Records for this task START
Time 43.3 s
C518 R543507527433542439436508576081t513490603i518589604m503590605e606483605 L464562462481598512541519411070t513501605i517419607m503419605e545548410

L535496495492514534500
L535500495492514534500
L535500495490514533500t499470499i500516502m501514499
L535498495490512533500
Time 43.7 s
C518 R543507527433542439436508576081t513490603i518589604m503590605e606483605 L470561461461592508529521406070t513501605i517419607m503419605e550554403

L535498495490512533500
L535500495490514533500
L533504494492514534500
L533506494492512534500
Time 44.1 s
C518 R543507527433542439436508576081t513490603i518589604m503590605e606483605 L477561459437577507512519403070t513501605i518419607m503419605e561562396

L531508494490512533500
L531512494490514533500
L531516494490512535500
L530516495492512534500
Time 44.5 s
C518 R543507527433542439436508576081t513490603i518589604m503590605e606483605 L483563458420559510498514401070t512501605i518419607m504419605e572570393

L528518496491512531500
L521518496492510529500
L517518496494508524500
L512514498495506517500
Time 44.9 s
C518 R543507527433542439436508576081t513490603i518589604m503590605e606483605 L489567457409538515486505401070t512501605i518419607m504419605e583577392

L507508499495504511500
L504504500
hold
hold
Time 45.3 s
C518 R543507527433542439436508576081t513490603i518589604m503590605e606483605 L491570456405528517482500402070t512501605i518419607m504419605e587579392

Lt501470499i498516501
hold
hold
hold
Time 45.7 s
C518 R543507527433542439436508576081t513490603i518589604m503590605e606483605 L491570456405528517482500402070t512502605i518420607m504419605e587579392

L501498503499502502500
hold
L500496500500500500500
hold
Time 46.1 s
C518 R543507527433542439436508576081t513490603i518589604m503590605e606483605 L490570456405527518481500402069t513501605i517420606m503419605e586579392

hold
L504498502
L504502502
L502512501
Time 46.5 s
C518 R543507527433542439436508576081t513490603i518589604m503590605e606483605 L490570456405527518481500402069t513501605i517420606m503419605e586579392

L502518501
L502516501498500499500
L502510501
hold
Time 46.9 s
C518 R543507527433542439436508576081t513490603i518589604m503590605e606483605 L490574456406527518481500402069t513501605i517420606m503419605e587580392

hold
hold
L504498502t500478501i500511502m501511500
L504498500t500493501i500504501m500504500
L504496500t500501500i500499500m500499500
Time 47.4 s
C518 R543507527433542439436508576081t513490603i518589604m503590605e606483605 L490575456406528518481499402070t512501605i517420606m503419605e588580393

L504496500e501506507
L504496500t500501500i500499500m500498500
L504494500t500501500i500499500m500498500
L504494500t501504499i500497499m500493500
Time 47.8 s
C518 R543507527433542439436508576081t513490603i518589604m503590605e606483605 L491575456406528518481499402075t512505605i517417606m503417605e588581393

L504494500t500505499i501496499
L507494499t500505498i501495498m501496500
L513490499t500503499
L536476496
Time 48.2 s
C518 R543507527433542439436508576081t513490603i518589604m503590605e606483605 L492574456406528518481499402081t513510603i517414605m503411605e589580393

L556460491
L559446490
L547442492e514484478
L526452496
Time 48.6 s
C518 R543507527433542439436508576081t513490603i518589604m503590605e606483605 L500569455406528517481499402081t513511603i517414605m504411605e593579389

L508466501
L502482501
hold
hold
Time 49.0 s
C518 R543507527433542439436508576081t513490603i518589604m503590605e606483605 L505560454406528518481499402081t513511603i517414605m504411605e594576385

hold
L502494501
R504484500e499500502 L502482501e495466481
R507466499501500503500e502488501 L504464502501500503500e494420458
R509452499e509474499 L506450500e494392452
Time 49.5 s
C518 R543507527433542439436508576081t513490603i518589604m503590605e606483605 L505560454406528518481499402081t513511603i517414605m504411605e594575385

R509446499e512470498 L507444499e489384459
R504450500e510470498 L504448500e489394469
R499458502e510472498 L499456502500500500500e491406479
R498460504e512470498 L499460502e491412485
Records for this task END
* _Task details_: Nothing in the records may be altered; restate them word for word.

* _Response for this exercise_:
Time 43.3 s
C518 R543507527433542439436508576081t513490603i518589604m503590605e606483605 L464562462481598512541519411070t513501605i517419607m503419605e545548410

L535496495492514534500
L535500495492514534500
L535500495490514533500t499470499i500516502m501514499
L535498495490512533500
Time 43.7 s
C518 R543507527433542439436508576081t513490603i518589604m503590605e606483605 L470561461461592508529521406070t513501605i517419607m503419605e550554403

L535498495490512533500
L535500495490514533500
L533504494492514534500
L533506494492512534500
Time 44.1 s
C518 R543507527433542439436508576081t513490603i518589604m503590605e606483605 L477561459437577507512519403070t513501605i518419607m503419605e561562396

L531508494490512533500
L531512494490514533500
L531516494490512535500
L530516495492512534500
Time 44.5 s
C518 R543507527433542439436508576081t513490603i518589604m503590605e606483605 L483563458420559510498514401070t512501605i518419607m504419605e572570393

L528518496491512531500
L521518496492510529500
L517518496494508524500
L512514498495506517500
Time 44.9 s
C518 R543507527433542439436508576081t513490603i518589604m503590605e606483605 L489567457409538515486505401070t512501605i518419607m504419605e583577392

L507508499495504511500
L504504500
hold
hold
Time 45.3 s
C518 R543507527433542439436508576081t513490603i518589604m503590605e606483605 L491570456405528517482500402070t512501605i518419607m504419605e587579392

Lt501470499i498516501
hold
hold
hold
Time 45.7 s
C518 R543507527433542439436508576081t513490603i518589604m503590605e606483605 L491570456405528517482500402070t512502605i518420607m504419605e587579392

L501498503499502502500
hold
L500496500500500500500
hold
Time 46.1 s
C518 R543507527433542439436508576081t513490603i518589604m503590605e606483605 L490570456405527518481500402069t513501605i517420606m503419605e586579392

hold
L504498502
L504502502
L502512501
Time 46.5 s
C518 R543507527433542439436508576081t513490603i518589604m503590605e606483605 L490570456405527518481500402069t513501605i517420606m503419605e586579392

L502518501
L502516501498500499500
L502510501
hold
Time 46.9 s
C518 R543507527433542439436508576081t513490603i518589604m503590605e606483605 L490574456406527518481500402069t513501605i517420606m503419605e587580392

hold
hold
L504498502t500478501i500511502m501511500
L504498500t500493501i500504501m500504500
L504496500t500501500i500499500m500499500
Time 47.4 s
C518 R543507527433542439436508576081t513490603i518589604m503590605e606483605 L490575456406528518481499402070t512501605i517420606m503419605e588580393

L504496500e501506507
L504496500t500501500i500499500m500498500
L504494500t500501500i500499500m500498500
L504494500t501504499i500497499m500493500
Time 47.8 s
C518 R543507527433542439436508576081t513490603i518589604m503590605e606483605 L491575456406528518481499402075t512505605i517417606m503417605e588581393

L504494500t500505499i501496499
L507494499t500505498i501495498m501496500
L513490499t500503499
L536476496
Time 48.2 s
C518 R543507527433542439436508576081t513490603i518589604m503590605e606483605 L492574456406528518481499402081t513510603i517414605m503411605e589580393

L556460491
L559446490
L547442492e514484478
L526452496
Time 48.6 s
C518 R543507527433542439436508576081t513490603i518589604m503590605e606483605 L500569455406528517481499402081t513511603i517414605m504411605e593579389

L508466501
L502482501
hold
hold
Time 49.0 s
C518 R543507527433542439436508576081t513490603i518589604m503590605e606483605 L505560454406528518481499402081t513511603i517414605m504411605e594576385

hold
L502494501
R504484500e499500502 L502482501e495466481
R507466499501500503500e502488501 L504464502501500503500e494420458
R509452499e509474499 L506450500e494392452
Time 49.5 s
C518 R543507527433542439436508576081t513490603i518589604m503590605e606483605 L505560454406528518481499402081t513511603i517414605m504411605e594575385

R509446499e512470498 L507444499e489384459
R504450500e510470498 L504448500e489394469
R499458502e510472498 L499456502500500500500e491406479
R498460504e512470498 L499460502e491412485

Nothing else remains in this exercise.